The Assiniboine are believed to have originated on the southern edge of the Laurentian Shield in present-day Minnesota. They became a separate people from their closest linguistic cousins, the Yanktonai Dakota, sometime prior to 1640 when they are first mentioned by Europeans in the Jesuit Relation. They were not a member of the "Seven Fires Council" of the Great Sioux Nation by this time and were referred to by other Sioux speakers as the Hohe or "rebels". By 1806, the historical evidence definitively locates them in the Assiniboine River valley in present-day Saskatchewan and Manitoba.

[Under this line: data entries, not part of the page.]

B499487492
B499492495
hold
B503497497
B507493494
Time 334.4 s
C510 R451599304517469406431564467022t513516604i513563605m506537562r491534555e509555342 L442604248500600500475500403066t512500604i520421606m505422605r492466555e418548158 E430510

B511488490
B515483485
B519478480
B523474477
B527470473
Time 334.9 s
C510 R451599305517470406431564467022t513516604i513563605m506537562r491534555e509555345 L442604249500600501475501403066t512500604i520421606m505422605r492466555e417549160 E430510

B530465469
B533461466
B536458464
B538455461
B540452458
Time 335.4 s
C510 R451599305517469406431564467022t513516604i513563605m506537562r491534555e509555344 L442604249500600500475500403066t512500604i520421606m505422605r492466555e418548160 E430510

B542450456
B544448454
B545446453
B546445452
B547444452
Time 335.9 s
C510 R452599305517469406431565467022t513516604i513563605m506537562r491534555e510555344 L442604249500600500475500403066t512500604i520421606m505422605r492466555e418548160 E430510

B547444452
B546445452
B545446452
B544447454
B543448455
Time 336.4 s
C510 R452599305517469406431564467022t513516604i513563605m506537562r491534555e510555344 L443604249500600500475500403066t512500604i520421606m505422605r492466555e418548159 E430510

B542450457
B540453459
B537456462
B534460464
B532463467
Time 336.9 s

The Cree had been in contact with Europeans since around 1611 when Henry Hudson reached their ancestral homeland around Hudson and James Bays. The traditional view of historians, based on the accounts of European traders, is that once the Hudson's Bay Company (HBC) began to establish itself in the Hudson Bay region, two branches of the Cree began moving west and south to act as middlemen traders. They denied other plains peoples access to the HBC, except for the Assiniboine, in exchange for peaceful relations. A more recent view, based on oral history and linguistic evidence, suggests that the Cree were already established west of Lake Winnipeg when the HBC arrived, and were likely present as far west as the Peace River Region of present-day Alberta.

When the Hudson's Bay Company opened its first bayside posts in 1668 and 1688, the Cree became their main customers and resellers. Prior to this the Cree had been at the northwestern edge of a trade system linked to the French, from which they received only the secondhand goods others were ready to discard. Once in possession of direct access to European tools and weapons, the Cree were able to expand rapidly West.

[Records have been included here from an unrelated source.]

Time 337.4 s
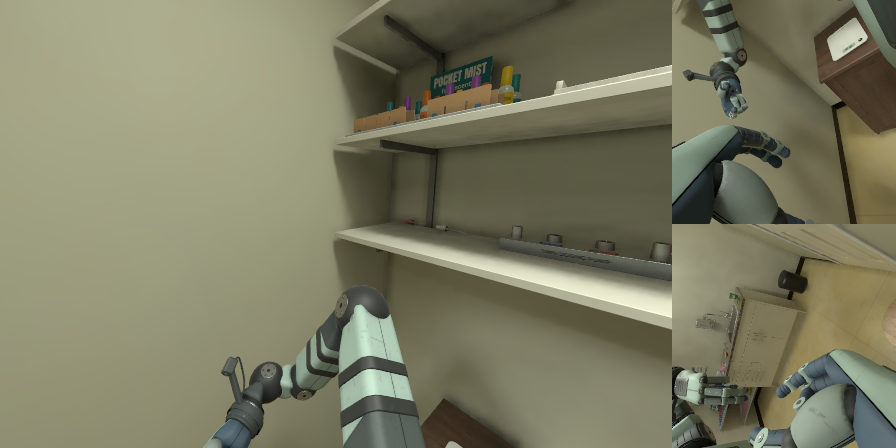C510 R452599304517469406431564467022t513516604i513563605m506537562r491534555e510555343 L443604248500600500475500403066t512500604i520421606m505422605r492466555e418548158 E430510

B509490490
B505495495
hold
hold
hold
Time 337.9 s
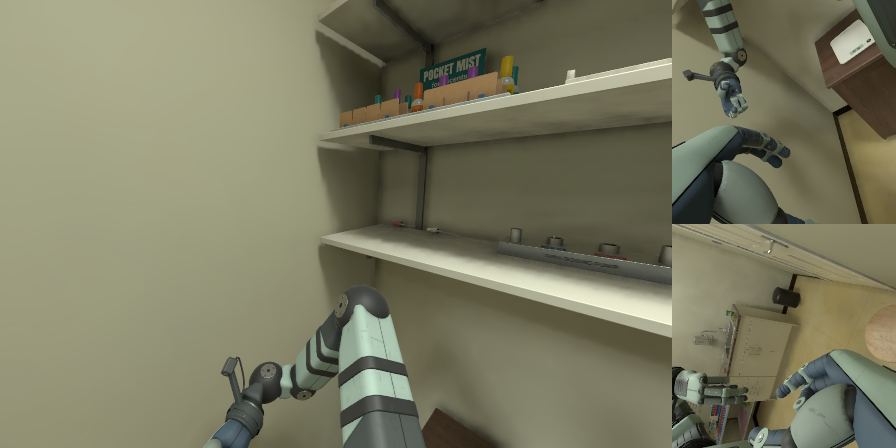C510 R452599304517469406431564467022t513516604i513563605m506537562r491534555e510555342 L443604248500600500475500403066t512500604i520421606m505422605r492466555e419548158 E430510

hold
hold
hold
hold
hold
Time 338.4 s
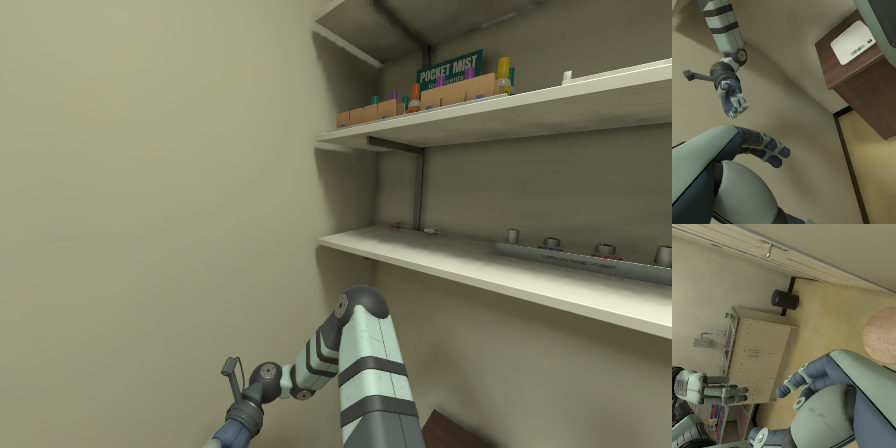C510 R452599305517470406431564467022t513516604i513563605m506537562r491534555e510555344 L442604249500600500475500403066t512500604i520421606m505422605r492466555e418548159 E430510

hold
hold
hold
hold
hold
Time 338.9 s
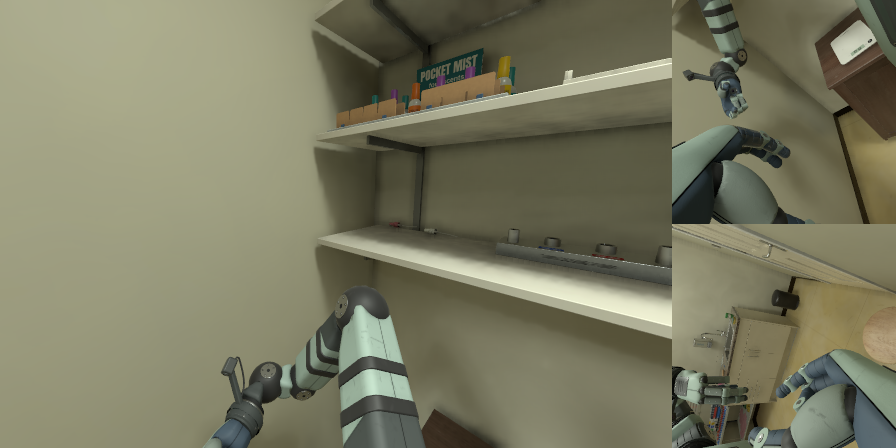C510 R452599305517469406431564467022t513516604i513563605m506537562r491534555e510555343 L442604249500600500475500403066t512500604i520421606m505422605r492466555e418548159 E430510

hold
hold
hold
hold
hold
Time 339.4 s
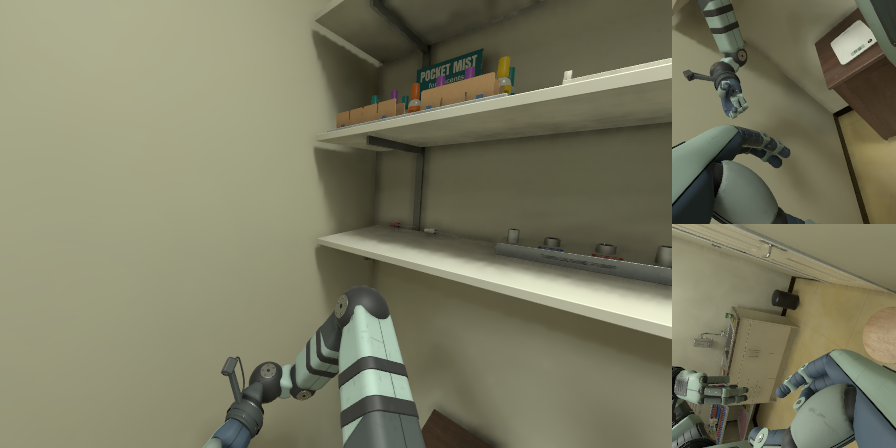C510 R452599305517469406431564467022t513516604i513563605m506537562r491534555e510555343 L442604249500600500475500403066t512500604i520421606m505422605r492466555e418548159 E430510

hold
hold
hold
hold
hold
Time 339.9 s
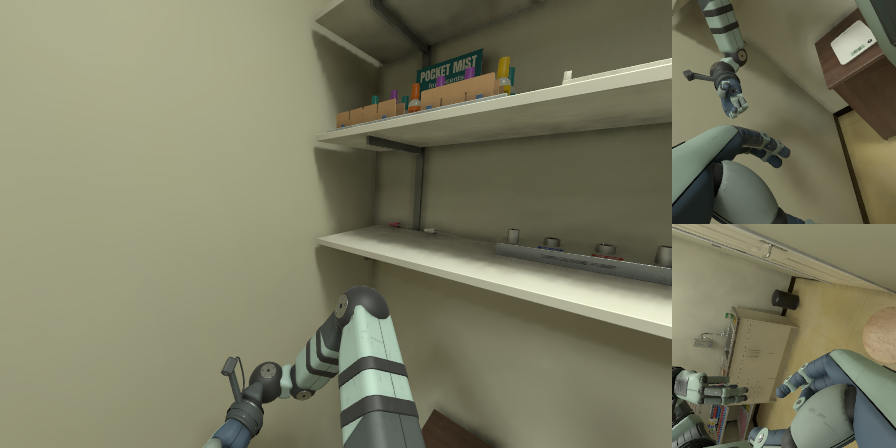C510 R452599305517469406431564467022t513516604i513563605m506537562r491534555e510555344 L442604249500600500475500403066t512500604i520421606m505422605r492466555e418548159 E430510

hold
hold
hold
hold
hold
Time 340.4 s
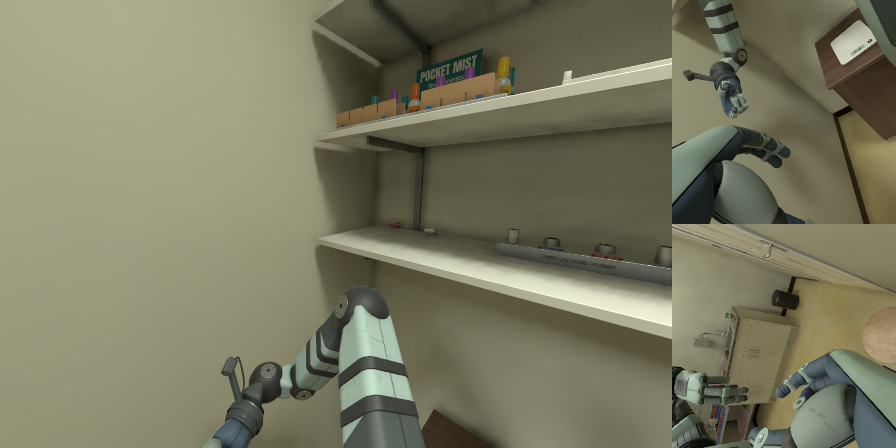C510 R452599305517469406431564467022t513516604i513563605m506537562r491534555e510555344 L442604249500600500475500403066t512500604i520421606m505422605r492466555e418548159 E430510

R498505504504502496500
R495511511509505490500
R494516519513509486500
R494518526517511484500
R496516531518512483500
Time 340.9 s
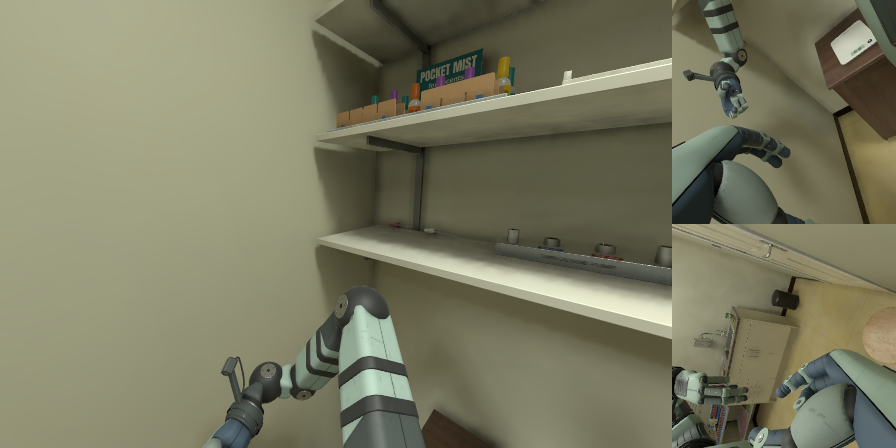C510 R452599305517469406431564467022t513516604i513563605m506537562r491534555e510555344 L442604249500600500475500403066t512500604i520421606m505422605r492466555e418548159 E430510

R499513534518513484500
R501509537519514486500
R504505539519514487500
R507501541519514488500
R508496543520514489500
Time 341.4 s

The earliest written record of the military and political relations of the nations west of Hudson's Bay comes from Henry Kelsey's journal c. 1690–1692. In it, he states that the Cree and the Assiniboine had good relations with the Blackfoot and were already allies against the "Eagle Birch Indians, Mountain Poets, and Nayanwattame Poets" (the identities of these groups are uncertain but they may have been other Siouan-speakers, or Gros Ventres).

The history of the Stoney before the mid-eighteenth century are obscure. They speak a Siouan language they call nakoda, which is little different from Assiniboine. The present-day Stoney Nation of Alberta believes that Kelsey's mention of the "Mountain Poets" may refer to their ancestors. However, the consensus view is that they were not yet a separate people from the Assiniboine. There is clear evidence of them as a separate group from 1754–1755 when Anthony Henday wrote of camping with "Stone" families near present-day Red Deer, Alberta. The Stoney were already trading with the Cree fur traders at this point and were military allies.

==Early expansion and the fur trade==
American ethnographer and historian Edward S. Curtis wrote about the close but unstable relationship between the Assiniboine and the Plains Cree, and how, after the Plains and Woods Cree territories diverged, the Woods Cree were no longer a part of this military alliance:

The neighbors of the western Cree were Athapascans on the north and northwest, Blackfeet on the west, and Assiniboine on the south. With the Assiniboine they were closely associated from the time of the separation of that tribe from the parent Sioux prior to the opening of the country by exploration in the early years of the seventeenth century; nevertheless, there were rather frequent drunken brawls, with consequent murders, between the two tribes in the boisterous era of the fur-trade. They joined forces in pushing the Blackfeet, Bloods, and Piegan southwestward out of the plains bordering Saskatchewan river, and up to the termination of inter-tribal warfare remained constant enemies of these other Algonquians. The Cree inheritance of the historic Sioux hostility toward the Chippewa was not lessened by the friendly reception they accorded the renegade Assiniboine, for whom the Sioux entertained bitter hatred mixed with professed contempt. The Woods Cree had little, if any, part in this warfare with the Blackfeet and the Sioux; their operations were limited to dispossessing the Athapascans of their territory between the Saskatchewan and Athabasca lake. Peace river, according to Henry, received its name from the circumstance that the Cree and the Beavers settled their hostilities at Peace point.
— —The North American Indian, Volume 18 (1907)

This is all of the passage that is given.